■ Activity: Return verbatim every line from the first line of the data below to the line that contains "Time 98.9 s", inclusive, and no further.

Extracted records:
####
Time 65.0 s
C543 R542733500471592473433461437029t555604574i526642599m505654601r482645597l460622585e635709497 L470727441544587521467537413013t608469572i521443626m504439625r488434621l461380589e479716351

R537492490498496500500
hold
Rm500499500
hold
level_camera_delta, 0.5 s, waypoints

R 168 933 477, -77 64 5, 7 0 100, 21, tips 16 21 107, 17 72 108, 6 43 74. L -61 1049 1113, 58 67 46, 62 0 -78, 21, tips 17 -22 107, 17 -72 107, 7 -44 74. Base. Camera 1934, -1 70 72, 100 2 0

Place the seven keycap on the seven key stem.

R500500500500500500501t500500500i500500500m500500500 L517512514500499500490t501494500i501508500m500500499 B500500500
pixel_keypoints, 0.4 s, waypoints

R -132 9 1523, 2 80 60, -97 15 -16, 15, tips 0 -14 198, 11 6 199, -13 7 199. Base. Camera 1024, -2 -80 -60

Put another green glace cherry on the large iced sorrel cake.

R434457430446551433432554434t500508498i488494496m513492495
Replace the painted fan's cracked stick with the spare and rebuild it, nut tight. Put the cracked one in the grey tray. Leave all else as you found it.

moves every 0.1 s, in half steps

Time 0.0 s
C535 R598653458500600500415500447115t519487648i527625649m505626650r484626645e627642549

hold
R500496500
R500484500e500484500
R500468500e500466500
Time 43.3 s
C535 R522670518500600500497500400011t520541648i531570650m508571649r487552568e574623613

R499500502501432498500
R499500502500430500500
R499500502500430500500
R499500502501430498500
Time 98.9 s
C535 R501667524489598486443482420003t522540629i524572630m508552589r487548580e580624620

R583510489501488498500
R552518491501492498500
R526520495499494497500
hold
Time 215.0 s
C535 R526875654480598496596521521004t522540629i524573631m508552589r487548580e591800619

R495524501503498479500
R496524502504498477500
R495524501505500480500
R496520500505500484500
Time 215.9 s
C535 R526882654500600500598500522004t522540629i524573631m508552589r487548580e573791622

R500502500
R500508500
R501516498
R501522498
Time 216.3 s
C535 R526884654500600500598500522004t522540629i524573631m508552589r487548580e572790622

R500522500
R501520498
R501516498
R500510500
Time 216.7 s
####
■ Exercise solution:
Time 65.0 s
C543 R542733500471592473433461437029t555604574i526642599m505654601r482645597l460622585e635709497 L470727441544587521467537413013t608469572i521443626m504439625r488434621l461380589e479716351

R537492490498496500500
hold
Rm500499500
hold
level_camera_delta, 0.5 s, waypoints

R 168 933 477, -77 64 5, 7 0 100, 21, tips 16 21 107, 17 72 108, 6 43 74. L -61 1049 1113, 58 67 46, 62 0 -78, 21, tips 17 -22 107, 17 -72 107, 7 -44 74. Base. Camera 1934, -1 70 72, 100 2 0

Place the seven keycap on the seven key stem.

R500500500500500500501t500500500i500500500m500500500 L517512514500499500490t501494500i501508500m500500499 B500500500
pixel_keypoints, 0.4 s, waypoints

R -132 9 1523, 2 80 60, -97 15 -16, 15, tips 0 -14 198, 11 6 199, -13 7 199. Base. Camera 1024, -2 -80 -60

Put another green glace cherry on the large iced sorrel cake.

R434457430446551433432554434t500508498i488494496m513492495
Replace the painted fan's cracked stick with the spare and rebuild it, nut tight. Put the cracked one in the grey tray. Leave all else as you found it.

moves every 0.1 s, in half steps

Time 0.0 s
C535 R598653458500600500415500447115t519487648i527625649m505626650r484626645e627642549

hold
R500496500
R500484500e500484500
R500468500e500466500
Time 43.3 s
C535 R522670518500600500497500400011t520541648i531570650m508571649r487552568e574623613

R499500502501432498500
R499500502500430500500
R499500502500430500500
R499500502501430498500
Time 98.9 s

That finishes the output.